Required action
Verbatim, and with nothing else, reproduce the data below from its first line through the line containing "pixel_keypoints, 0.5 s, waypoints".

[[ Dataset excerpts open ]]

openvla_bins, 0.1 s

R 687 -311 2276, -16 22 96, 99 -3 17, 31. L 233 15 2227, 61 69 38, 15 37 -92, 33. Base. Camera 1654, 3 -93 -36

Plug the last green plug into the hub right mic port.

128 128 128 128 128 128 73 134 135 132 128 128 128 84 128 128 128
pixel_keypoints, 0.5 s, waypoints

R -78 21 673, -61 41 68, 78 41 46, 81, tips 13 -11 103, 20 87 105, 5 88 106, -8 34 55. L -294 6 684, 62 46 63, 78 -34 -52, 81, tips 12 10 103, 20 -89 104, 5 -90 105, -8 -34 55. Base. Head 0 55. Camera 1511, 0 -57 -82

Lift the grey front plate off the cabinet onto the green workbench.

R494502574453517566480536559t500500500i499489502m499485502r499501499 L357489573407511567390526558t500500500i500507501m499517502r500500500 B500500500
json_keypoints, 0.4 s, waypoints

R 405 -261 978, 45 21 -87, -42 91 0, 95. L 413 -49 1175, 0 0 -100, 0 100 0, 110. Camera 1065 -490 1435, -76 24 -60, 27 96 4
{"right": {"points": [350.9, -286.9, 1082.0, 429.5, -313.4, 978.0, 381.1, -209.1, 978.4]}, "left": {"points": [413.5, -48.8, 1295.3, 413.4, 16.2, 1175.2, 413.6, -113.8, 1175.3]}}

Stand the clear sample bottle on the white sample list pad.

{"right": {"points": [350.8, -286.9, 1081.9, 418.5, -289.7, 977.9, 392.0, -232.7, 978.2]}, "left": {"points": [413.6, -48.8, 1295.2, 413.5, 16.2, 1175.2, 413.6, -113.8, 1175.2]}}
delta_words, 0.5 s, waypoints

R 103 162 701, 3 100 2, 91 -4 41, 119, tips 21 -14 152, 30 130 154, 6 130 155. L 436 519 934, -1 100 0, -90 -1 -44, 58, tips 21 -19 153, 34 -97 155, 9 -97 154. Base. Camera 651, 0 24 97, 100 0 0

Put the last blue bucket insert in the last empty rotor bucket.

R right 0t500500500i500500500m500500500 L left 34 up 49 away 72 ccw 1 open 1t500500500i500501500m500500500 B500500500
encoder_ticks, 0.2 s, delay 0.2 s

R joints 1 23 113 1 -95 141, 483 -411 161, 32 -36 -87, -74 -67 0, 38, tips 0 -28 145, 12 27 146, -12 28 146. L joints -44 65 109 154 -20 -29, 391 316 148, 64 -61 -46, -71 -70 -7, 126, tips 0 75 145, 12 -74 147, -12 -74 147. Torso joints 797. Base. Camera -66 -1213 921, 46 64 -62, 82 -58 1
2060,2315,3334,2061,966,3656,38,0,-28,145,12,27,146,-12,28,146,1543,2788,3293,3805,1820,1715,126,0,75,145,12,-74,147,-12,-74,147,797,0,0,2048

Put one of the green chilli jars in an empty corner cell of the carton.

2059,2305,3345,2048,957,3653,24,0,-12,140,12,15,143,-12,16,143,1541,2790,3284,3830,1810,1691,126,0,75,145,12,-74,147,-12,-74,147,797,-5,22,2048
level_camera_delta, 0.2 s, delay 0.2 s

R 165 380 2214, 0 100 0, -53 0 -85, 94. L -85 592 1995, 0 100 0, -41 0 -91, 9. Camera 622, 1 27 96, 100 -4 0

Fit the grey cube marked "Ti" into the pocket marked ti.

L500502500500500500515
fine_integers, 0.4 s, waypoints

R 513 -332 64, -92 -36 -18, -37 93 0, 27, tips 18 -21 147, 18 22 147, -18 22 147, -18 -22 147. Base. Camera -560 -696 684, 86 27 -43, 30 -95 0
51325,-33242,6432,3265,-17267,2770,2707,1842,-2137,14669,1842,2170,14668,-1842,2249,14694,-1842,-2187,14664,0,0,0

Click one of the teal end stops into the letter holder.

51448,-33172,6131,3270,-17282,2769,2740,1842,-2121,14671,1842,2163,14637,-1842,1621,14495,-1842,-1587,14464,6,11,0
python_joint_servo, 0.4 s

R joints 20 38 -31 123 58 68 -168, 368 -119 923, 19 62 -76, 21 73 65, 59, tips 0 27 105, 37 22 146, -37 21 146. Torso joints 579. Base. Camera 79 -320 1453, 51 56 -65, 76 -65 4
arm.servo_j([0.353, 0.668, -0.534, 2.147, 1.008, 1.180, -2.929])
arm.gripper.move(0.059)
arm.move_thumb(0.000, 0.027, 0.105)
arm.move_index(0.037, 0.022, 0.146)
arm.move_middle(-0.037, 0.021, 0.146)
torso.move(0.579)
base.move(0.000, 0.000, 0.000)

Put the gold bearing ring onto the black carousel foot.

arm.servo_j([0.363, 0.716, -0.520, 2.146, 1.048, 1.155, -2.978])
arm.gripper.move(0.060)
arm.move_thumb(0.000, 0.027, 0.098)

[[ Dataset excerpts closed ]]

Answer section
openvla_bins, 0.1 s

R 687 -311 2276, -16 22 96, 99 -3 17, 31. L 233 15 2227, 61 69 38, 15 37 -92, 33. Base. Camera 1654, 3 -93 -36

Plug the last green plug into the hub right mic port.

128 128 128 128 128 128 73 134 135 132 128 128 128 84 128 128 128
pixel_keypoints, 0.5 s, waypoints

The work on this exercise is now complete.